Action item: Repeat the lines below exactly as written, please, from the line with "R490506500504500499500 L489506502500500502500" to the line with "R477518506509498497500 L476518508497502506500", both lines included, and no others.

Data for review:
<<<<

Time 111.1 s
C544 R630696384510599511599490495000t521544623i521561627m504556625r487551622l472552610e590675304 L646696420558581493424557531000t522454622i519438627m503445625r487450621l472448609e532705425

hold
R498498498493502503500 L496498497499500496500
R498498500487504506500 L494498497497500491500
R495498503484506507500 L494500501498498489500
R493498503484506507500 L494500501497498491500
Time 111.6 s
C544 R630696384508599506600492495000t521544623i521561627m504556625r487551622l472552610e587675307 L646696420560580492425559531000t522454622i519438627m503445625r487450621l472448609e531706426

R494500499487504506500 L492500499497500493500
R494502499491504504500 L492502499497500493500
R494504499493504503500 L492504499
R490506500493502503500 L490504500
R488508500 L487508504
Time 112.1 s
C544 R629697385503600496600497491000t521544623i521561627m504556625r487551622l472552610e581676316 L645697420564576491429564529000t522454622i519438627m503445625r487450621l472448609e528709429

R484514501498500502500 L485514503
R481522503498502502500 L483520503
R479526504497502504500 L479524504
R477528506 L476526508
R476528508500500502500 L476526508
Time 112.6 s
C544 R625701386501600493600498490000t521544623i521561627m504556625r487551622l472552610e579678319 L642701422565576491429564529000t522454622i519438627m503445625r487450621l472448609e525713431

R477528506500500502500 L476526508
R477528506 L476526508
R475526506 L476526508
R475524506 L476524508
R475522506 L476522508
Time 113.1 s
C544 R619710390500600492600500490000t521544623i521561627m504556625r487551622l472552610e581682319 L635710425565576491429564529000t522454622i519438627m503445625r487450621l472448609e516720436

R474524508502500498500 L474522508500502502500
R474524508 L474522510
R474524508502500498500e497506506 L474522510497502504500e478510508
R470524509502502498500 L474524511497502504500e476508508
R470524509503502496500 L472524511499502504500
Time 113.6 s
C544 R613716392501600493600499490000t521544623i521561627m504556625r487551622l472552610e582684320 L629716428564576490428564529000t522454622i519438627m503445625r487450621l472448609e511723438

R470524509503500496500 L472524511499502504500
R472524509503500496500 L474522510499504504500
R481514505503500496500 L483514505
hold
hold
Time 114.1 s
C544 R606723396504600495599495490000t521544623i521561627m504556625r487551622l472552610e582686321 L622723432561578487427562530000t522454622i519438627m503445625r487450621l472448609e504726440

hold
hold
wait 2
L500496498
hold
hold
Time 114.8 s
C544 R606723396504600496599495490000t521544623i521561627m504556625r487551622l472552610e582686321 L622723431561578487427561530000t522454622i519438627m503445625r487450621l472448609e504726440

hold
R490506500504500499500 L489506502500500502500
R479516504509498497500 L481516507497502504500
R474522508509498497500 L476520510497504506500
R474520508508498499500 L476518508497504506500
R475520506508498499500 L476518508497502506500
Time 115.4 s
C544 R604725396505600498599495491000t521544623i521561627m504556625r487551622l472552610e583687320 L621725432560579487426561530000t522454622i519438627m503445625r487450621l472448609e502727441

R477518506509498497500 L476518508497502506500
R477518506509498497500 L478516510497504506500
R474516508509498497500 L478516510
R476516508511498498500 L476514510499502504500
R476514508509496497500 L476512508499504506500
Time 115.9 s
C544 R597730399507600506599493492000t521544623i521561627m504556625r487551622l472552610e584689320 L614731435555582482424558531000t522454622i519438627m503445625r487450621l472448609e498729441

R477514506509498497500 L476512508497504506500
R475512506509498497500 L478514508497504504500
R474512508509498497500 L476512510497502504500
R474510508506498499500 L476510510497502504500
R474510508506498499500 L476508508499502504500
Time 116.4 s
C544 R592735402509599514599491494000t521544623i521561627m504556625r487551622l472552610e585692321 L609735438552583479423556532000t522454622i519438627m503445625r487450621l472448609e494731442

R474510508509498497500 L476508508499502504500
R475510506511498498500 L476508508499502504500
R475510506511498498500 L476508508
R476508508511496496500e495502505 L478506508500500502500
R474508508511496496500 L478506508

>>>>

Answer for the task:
R490506500504500499500 L489506502500500502500
R479516504509498497500 L481516507497502504500
R474522508509498497500 L476520510497504506500
R474520508508498499500 L476518508497504506500
R475520506508498499500 L476518508497502506500
Time 115.4 s
C544 R604725396505600498599495491000t521544623i521561627m504556625r487551622l472552610e583687320 L621725432560579487426561530000t522454622i519438627m503445625r487450621l472448609e502727441

R477518506509498497500 L476518508497502506500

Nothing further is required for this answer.